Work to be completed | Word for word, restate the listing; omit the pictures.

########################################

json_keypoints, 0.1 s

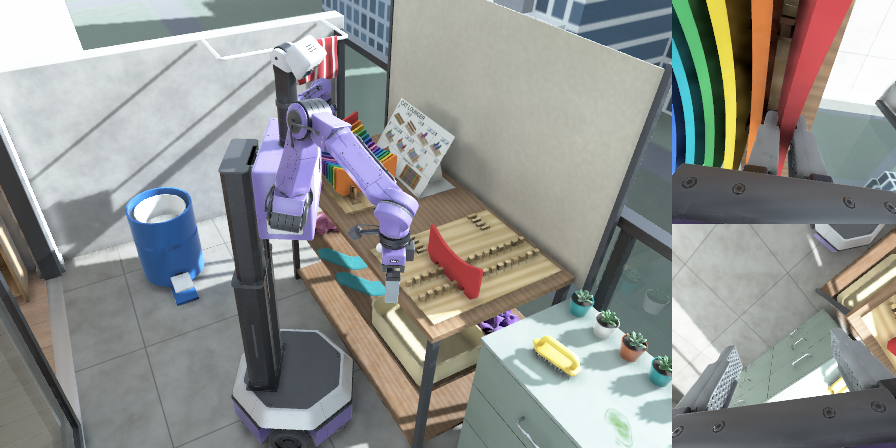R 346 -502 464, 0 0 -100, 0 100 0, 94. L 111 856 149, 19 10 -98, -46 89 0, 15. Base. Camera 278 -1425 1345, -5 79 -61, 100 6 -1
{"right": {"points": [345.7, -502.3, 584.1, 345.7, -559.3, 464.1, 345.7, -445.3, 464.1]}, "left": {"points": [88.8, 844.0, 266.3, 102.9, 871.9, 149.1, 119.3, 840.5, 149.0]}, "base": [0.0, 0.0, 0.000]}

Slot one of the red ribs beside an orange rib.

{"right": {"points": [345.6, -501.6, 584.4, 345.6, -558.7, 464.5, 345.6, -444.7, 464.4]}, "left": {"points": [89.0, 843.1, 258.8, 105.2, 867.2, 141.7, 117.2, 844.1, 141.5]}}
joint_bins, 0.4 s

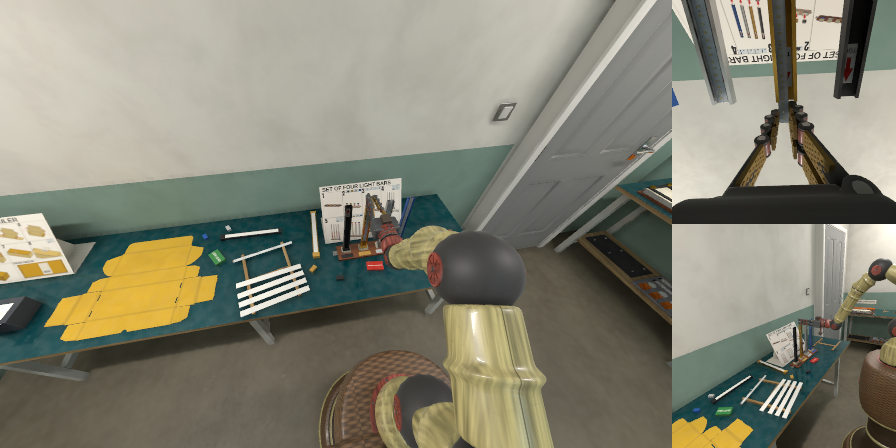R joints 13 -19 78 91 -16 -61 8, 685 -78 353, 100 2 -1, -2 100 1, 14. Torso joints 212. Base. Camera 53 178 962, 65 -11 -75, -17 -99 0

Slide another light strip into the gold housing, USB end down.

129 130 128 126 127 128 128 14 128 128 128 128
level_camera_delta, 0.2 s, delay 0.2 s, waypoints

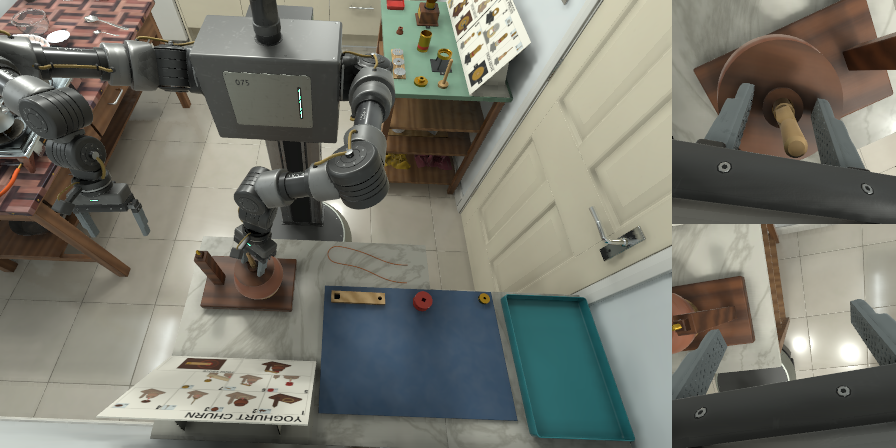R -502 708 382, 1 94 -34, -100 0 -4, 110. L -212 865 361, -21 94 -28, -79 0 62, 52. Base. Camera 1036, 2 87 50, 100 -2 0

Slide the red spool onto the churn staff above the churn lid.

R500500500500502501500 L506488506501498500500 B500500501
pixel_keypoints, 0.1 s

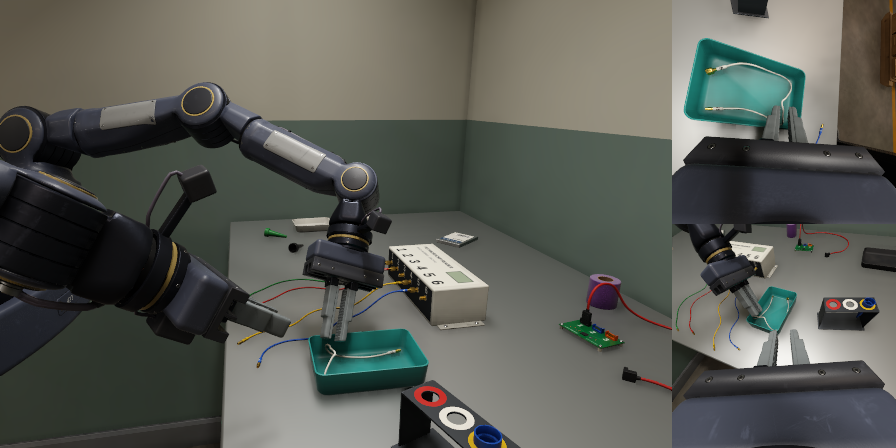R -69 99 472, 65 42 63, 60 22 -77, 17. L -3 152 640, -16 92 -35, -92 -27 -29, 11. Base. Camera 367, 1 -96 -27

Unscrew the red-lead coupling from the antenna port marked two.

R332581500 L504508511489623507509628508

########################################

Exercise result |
json_keypoints, 0.1 s

R 346 -502 464, 0 0 -100, 0 100 0, 94. L 111 856 149, 19 10 -98, -46 89 0, 15. Base. Camera 278 -1425 1345, -5 79 -61, 100 6 -1
{"right": {"points": [345.7, -502.3, 584.1, 345.7, -559.3, 464.1, 345.7, -445.3, 464.1]}, "left": {"points": [88.8, 844.0, 266.3, 102.9, 871.9, 149.1, 119.3, 840.5, 149.0]}, "base": [0.0, 0.0, 0.000]}

Slot one of the red ribs beside an orange rib.

{"right": {"points": [345.6, -501.6, 584.4, 345.6, -558.7, 464.5, 345.6, -444.7, 464.4]}, "left": {"points": [89.0, 843.1, 258.8, 105.2, 867.2, 141.7, 117.2, 844.1, 141.5]}}
joint_bins, 0.4 s

R joints 13 -19 78 91 -16 -61 8, 685 -78 353, 100 2 -1, -2 100 1, 14. Torso joints 212. Base. Camera 53 178 962, 65 -11 -75, -17 -99 0

Slide another light strip into the gold housing, USB end down.

129 130 128 126 127 128 128 14 128 128 128 128
level_camera_delta, 0.2 s, delay 0.2 s, waypoints

R -502 708 382, 1 94 -34, -100 0 -4, 110. L -212 865 361, -21 94 -28, -79 0 62, 52. Base. Camera 1036, 2 87 50, 100 -2 0

Slide the red spool onto the churn staff above the churn lid.

R500500500500502501500 L506488506501498500500 B500500501
pixel_keypoints, 0.1 s

R -69 99 472, 65 42 63, 60 22 -77, 17. L -3 152 640, -16 92 -35, -92 -27 -29, 11. Base. Camera 367, 1 -96 -27

Unscrew the red-lead coupling from the antenna port marked two.

R332581500 L504508511489623507509628508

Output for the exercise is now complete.